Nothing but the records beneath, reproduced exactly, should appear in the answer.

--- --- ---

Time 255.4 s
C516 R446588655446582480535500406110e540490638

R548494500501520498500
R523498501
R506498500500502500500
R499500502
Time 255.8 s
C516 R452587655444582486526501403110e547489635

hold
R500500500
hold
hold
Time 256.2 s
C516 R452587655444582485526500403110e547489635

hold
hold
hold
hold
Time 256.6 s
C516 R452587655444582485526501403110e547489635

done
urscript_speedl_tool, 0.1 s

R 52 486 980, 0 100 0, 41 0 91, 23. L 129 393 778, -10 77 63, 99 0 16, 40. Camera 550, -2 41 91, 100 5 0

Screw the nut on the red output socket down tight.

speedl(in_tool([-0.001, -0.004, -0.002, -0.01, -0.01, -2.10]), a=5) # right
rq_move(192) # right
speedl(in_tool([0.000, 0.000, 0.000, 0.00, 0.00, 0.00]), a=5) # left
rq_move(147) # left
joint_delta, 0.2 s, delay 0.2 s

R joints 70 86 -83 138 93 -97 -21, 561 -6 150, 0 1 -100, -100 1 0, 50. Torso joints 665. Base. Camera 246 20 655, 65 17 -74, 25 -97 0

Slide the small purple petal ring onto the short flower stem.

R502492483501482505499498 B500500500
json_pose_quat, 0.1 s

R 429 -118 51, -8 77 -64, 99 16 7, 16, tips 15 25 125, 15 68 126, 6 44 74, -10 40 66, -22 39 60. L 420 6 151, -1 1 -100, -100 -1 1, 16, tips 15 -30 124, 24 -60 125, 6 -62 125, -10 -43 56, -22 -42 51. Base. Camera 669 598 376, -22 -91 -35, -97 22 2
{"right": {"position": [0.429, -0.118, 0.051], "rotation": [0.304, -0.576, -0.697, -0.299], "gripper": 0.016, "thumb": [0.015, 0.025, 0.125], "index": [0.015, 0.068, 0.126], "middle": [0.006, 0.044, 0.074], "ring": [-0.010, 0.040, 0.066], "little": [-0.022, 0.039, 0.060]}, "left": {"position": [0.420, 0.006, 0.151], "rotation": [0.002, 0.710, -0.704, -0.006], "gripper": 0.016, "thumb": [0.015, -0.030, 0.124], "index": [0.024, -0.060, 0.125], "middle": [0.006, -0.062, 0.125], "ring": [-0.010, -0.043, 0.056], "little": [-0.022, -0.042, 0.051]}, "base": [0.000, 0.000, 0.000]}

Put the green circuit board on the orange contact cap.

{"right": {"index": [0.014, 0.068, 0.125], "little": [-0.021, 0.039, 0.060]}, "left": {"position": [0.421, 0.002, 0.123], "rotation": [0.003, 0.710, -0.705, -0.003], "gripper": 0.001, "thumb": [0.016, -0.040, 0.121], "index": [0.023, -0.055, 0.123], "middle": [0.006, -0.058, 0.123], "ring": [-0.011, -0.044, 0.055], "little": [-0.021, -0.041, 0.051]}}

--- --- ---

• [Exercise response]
Time 255.4 s
C516 R446588655446582480535500406110e540490638

R548494500501520498500
R523498501
R506498500500502500500
R499500502
Time 255.8 s
C516 R452587655444582486526501403110e547489635

hold
R500500500
hold
hold
Time 256.2 s
C516 R452587655444582485526500403110e547489635

hold
hold
hold
hold
Time 256.6 s
C516 R452587655444582485526501403110e547489635

done
urscript_speedl_tool, 0.1 s

R 52 486 980, 0 100 0, 41 0 91, 23. L 129 393 778, -10 77 63, 99 0 16, 40. Camera 550, -2 41 91, 100 5 0

Screw the nut on the red output socket down tight.

speedl(in_tool([-0.001, -0.004, -0.002, -0.01, -0.01, -2.10]), a=5) # right
rq_move(192) # right
speedl(in_tool([0.000, 0.000, 0.000, 0.00, 0.00, 0.00]), a=5) # left
rq_move(147) # left
joint_delta, 0.2 s, delay 0.2 s

R joints 70 86 -83 138 93 -97 -21, 561 -6 150, 0 1 -100, -100 1 0, 50. Torso joints 665. Base. Camera 246 20 655, 65 17 -74, 25 -97 0

Slide the small purple petal ring onto the short flower stem.

R502492483501482505499498 B500500500
json_pose_quat, 0.1 s

R 429 -118 51, -8 77 -64, 99 16 7, 16, tips 15 25 125, 15 68 126, 6 44 74, -10 40 66, -22 39 60. L 420 6 151, -1 1 -100, -100 -1 1, 16, tips 15 -30 124, 24 -60 125, 6 -62 125, -10 -43 56, -22 -42 51. Base. Camera 669 598 376, -22 -91 -35, -97 22 2
{"right": {"position": [0.429, -0.118, 0.051], "rotation": [0.304, -0.576, -0.697, -0.299], "gripper": 0.016, "thumb": [0.015, 0.025, 0.125], "index": [0.015, 0.068, 0.126], "middle": [0.006, 0.044, 0.074], "ring": [-0.010, 0.040, 0.066], "little": [-0.022, 0.039, 0.060]}, "left": {"position": [0.420, 0.006, 0.151], "rotation": [0.002, 0.710, -0.704, -0.006], "gripper": 0.016, "thumb": [0.015, -0.030, 0.124], "index": [0.024, -0.060, 0.125], "middle": [0.006, -0.062, 0.125], "ring": [-0.010, -0.043, 0.056], "little": [-0.022, -0.042, 0.051]}, "base": [0.000, 0.000, 0.000]}

Put the green circuit board on the orange contact cap.

{"right": {"index": [0.014, 0.068, 0.125], "little": [-0.021, 0.039, 0.060]}, "left": {"position": [0.421, 0.002, 0.123], "rotation": [0.003, 0.710, -0.705, -0.003], "gripper": 0.001, "thumb": [0.016, -0.040, 0.121], "index": [0.023, -0.055, 0.123], "middle": [0.006, -0.058, 0.123], "ring": [-0.011, -0.044, 0.055], "little": [-0.021, -0.041, 0.051]}}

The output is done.